Ask a microsurgeon. We don't use leeches for the same medical purpose we used them for 3 centuries ago, but now that we know more about the body works, lo and behold, we find that the darn things STILL are medically useful. Leeches are one of the very few reliable ways to fully restore blood flow to a reattached limb. I know several people who are very grateful that leeches are still used in medicine.

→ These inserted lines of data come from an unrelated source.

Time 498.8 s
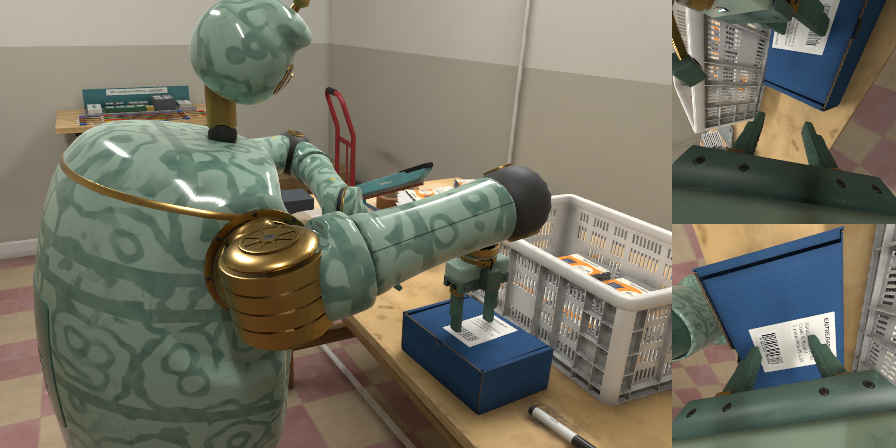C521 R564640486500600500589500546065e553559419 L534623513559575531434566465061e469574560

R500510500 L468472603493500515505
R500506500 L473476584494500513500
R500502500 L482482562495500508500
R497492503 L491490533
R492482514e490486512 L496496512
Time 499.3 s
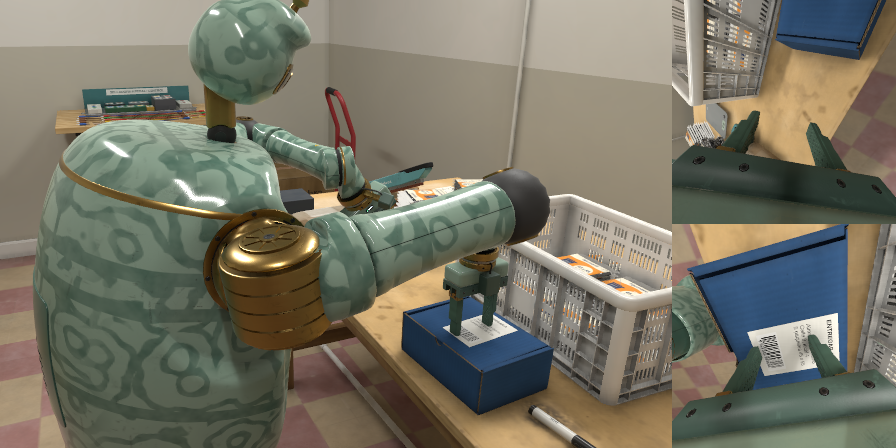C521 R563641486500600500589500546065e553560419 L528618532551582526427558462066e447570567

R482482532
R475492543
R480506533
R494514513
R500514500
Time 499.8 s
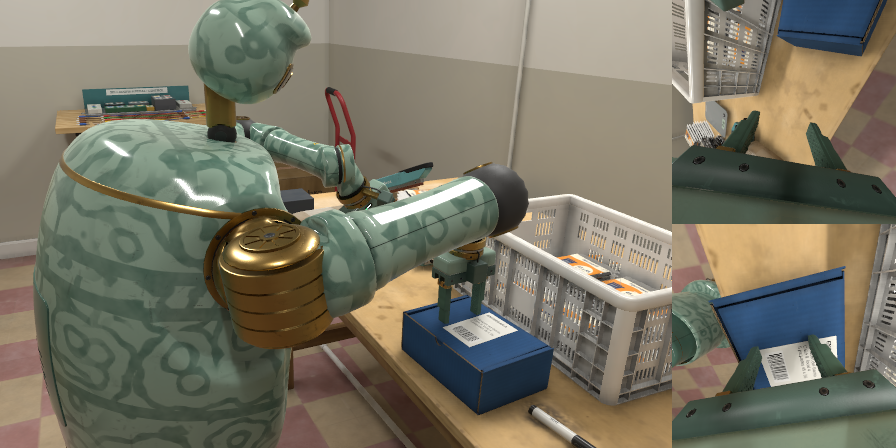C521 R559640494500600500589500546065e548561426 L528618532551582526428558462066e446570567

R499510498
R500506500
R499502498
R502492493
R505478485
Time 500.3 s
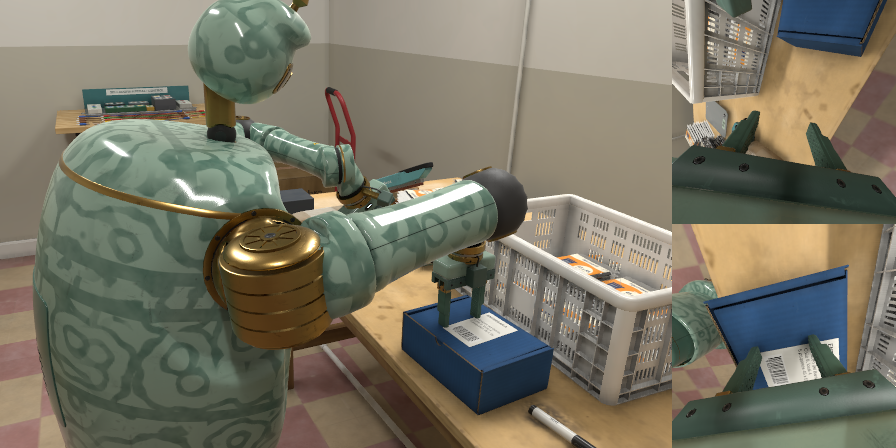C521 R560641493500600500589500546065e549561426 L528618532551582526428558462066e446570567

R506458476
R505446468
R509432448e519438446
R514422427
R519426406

The thing is, small children still elude their parents' grip in the same way and for the same reasons that they did hundreds of years ago. The reason that leading strings and walking reins were invented still exists. They are not as necessary as they once were, thanks to the invention of things like the kitchen range (with insulation, even, so that touching the side of it doesn't result in a 3rd degree burn), but the basic reason for their existence remains unchanged: some children will bolt in dangerous situations, and using a physical means of restraining them is sometimes necessary and prudent. Sometimes even able-bodied parents can lose the ability to hold onto them, even with the best will in the world. I'd have you ask my mother about that: 60 yrs. ago she fell, broke her leg and knocked herself unconscious while walking with a toddler and pushing a stroller (she was on her way to the grocery store). She was about to cross a very busy city street when it happened, and my eldest sister probably owes her life to the fact that she was wearing reins that day.
 
Diz-Mommy said:
Halleluiah! Someone who sees the value of teaching their child! Yes, even a one year old can be taught right from wrong. Good for you Patrice! :cheer2:


Oh good grief. :rolleyes:
 
People, people....Why does everyone feel like what they do is the right thing? I think it's because whatever you do IS the right thing for your family and not necessarily for another family. Some breastfeed, some don't; some use harnesses, some don't...Do any of you gawk and make comments about mothers that have a bottle in their child's mouth? I find it so funny that we always feel like we have to justify how we have chosen to raise our children. It's obvious that everyone on these boards love their children. I just hate that some parents are so judgmental of other parents. Can't we all just agree to disagree on this subject? BTW, yes, I used a harness on my dd when she was almost 2 and she is almost 8 and not at all scarred by that decision. Busy shopping mall at Christmas, single mother shopping by herself, one trusty harness to keep her safely close to my side.....PRICELESS!!! ::MinnieMo
 
Let me say that I have never been thrilled with the whole leash thing. But for those of you who made dog comparisons--when my brother in law was little his parents used to tie him to a tree in the front yard with rope. :dog: And he is one of the best, kindest, most well-adjusted people I know! So I don't think a small child will be scarred for life by wearing a harness. I just always seem to not see the cord and end up tripping on the darn things!